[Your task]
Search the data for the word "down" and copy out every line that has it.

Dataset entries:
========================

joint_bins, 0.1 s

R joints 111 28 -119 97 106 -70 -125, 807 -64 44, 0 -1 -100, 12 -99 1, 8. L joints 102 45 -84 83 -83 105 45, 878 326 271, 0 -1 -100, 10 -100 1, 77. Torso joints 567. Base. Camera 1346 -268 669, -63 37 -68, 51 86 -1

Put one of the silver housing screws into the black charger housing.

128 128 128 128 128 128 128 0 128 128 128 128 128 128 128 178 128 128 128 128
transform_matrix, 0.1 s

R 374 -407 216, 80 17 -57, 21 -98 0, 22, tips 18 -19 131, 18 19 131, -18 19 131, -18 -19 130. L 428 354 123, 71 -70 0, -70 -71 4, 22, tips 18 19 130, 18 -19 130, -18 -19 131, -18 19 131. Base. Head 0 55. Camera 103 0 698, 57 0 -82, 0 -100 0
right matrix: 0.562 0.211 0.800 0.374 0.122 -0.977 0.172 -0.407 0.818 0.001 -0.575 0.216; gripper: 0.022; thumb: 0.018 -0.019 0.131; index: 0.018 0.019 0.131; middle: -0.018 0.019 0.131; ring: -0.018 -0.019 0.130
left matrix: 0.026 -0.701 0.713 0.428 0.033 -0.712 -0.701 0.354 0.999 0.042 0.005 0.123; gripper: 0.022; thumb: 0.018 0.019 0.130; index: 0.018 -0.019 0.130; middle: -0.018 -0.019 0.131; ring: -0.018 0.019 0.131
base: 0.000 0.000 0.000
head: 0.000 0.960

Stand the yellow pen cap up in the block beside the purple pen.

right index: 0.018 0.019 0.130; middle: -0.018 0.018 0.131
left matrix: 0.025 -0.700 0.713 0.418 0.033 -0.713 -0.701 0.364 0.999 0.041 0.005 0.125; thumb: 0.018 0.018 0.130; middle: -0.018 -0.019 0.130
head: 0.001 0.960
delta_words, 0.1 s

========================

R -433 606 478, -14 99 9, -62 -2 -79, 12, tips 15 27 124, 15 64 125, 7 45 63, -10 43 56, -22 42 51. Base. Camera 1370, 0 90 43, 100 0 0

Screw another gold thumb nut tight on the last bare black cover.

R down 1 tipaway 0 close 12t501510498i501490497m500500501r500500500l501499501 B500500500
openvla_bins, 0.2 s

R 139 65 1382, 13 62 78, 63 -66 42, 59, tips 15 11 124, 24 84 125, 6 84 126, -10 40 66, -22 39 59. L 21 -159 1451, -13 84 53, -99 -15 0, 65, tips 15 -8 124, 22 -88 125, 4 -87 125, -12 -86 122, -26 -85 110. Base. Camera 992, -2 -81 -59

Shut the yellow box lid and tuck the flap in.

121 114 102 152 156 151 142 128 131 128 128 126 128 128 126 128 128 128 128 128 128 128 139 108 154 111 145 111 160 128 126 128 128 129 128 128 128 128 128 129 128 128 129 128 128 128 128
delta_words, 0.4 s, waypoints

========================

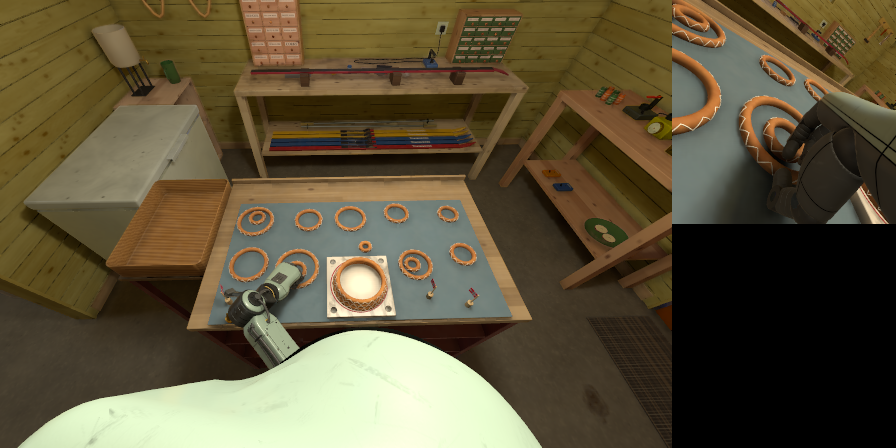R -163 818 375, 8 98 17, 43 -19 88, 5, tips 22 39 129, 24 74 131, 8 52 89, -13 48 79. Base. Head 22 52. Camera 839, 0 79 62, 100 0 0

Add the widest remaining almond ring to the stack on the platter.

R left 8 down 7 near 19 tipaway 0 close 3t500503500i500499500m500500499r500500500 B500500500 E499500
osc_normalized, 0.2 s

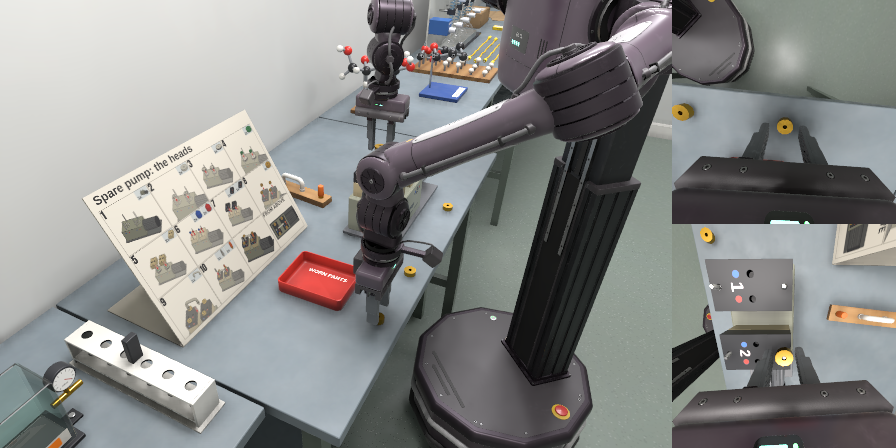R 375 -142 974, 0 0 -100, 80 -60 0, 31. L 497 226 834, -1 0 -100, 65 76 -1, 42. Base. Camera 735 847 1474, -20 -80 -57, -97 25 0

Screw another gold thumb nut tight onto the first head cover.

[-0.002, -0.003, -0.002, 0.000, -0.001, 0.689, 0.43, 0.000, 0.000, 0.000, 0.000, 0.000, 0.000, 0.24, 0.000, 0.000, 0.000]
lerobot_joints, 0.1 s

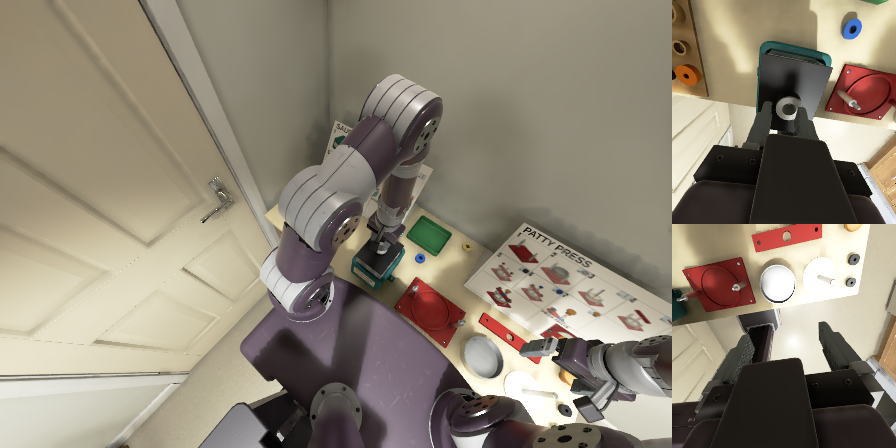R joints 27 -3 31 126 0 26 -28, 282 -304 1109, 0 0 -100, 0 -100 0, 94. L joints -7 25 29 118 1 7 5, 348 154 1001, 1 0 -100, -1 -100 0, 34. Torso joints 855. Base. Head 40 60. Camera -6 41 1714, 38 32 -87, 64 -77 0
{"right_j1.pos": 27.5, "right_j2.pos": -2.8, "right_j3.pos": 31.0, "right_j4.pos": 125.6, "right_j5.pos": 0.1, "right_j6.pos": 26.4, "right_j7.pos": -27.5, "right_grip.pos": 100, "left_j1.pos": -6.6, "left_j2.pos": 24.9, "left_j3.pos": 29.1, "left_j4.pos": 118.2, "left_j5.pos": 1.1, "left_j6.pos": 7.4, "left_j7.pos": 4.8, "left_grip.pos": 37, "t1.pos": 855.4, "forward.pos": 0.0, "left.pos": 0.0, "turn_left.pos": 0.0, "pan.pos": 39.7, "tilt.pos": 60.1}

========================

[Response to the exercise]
R down 1 tipaway 0 close 12t501510498i501490497m500500501r500500500l501499501 B500500500
R left 8 down 7 near 19 tipaway 0 close 3t500503500i500499500m500500499r500500500 B500500500 E499500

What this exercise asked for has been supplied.